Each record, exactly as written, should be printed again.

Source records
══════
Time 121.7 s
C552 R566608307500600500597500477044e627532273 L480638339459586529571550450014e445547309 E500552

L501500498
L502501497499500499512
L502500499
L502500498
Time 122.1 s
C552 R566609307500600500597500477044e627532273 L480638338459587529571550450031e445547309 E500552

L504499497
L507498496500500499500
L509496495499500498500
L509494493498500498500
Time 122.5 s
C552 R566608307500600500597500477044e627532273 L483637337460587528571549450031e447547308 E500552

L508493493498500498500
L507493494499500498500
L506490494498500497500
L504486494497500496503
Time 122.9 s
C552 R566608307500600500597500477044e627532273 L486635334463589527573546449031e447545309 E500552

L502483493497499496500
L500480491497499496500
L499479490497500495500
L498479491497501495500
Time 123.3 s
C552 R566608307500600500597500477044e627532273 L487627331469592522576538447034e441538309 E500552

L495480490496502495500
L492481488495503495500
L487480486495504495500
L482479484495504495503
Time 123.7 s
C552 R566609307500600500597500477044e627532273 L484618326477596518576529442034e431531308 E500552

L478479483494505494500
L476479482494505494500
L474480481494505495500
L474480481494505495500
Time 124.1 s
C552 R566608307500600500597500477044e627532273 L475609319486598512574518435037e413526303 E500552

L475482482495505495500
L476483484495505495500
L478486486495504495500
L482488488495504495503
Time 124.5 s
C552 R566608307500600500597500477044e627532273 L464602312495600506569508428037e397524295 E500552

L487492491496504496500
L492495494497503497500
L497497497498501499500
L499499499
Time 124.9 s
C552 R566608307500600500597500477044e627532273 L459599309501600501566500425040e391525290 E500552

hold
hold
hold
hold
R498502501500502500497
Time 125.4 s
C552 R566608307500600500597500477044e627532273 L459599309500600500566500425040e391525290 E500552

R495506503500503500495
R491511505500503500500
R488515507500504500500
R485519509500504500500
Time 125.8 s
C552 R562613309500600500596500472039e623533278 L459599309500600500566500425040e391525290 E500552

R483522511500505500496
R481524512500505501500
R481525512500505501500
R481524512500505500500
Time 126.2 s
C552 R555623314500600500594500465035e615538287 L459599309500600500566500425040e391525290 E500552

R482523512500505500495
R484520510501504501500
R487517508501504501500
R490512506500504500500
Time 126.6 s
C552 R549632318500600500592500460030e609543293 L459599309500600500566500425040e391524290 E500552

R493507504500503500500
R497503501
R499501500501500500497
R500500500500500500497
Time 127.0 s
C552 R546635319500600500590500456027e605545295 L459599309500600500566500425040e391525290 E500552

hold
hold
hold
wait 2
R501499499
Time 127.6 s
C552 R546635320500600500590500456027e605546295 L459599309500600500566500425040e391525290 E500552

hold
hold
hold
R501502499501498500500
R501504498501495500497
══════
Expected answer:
Time 121.7 s
C552 R566608307500600500597500477044e627532273 L480638339459586529571550450014e445547309 E500552

L501500498
L502501497499500499512
L502500499
L502500498
Time 122.1 s
C552 R566609307500600500597500477044e627532273 L480638338459587529571550450031e445547309 E500552

L504499497
L507498496500500499500
L509496495499500498500
L509494493498500498500
Time 122.5 s
C552 R566608307500600500597500477044e627532273 L483637337460587528571549450031e447547308 E500552

L508493493498500498500
L507493494499500498500
L506490494498500497500
L504486494497500496503
Time 122.9 s
C552 R566608307500600500597500477044e627532273 L486635334463589527573546449031e447545309 E500552

L502483493497499496500
L500480491497499496500
L499479490497500495500
L498479491497501495500
Time 123.3 s
C552 R566608307500600500597500477044e627532273 L487627331469592522576538447034e441538309 E500552

L495480490496502495500
L492481488495503495500
L487480486495504495500
L482479484495504495503
Time 123.7 s
C552 R566609307500600500597500477044e627532273 L484618326477596518576529442034e431531308 E500552

L478479483494505494500
L476479482494505494500
L474480481494505495500
L474480481494505495500
Time 124.1 s
C552 R566608307500600500597500477044e627532273 L475609319486598512574518435037e413526303 E500552

L475482482495505495500
L476483484495505495500
L478486486495504495500
L482488488495504495503
Time 124.5 s
C552 R566608307500600500597500477044e627532273 L464602312495600506569508428037e397524295 E500552

L487492491496504496500
L492495494497503497500
L497497497498501499500
L499499499
Time 124.9 s
C552 R566608307500600500597500477044e627532273 L459599309501600501566500425040e391525290 E500552

hold
hold
hold
hold
R498502501500502500497
Time 125.4 s
C552 R566608307500600500597500477044e627532273 L459599309500600500566500425040e391525290 E500552

R495506503500503500495
R491511505500503500500
R488515507500504500500
R485519509500504500500
Time 125.8 s
C552 R562613309500600500596500472039e623533278 L459599309500600500566500425040e391525290 E500552

R483522511500505500496
R481524512500505501500
R481525512500505501500
R481524512500505500500
Time 126.2 s
C552 R555623314500600500594500465035e615538287 L459599309500600500566500425040e391525290 E500552

R482523512500505500495
R484520510501504501500
R487517508501504501500
R490512506500504500500
Time 126.6 s
C552 R549632318500600500592500460030e609543293 L459599309500600500566500425040e391524290 E500552

R493507504500503500500
R497503501
R499501500501500500497
R500500500500500500497
Time 127.0 s
C552 R546635319500600500590500456027e605545295 L459599309500600500566500425040e391525290 E500552

hold
hold
hold
wait 2
R501499499
Time 127.6 s
C552 R546635320500600500590500456027e605546295 L459599309500600500566500425040e391525290 E500552

hold
hold
hold
R501502499501498500500
R501504498501495500497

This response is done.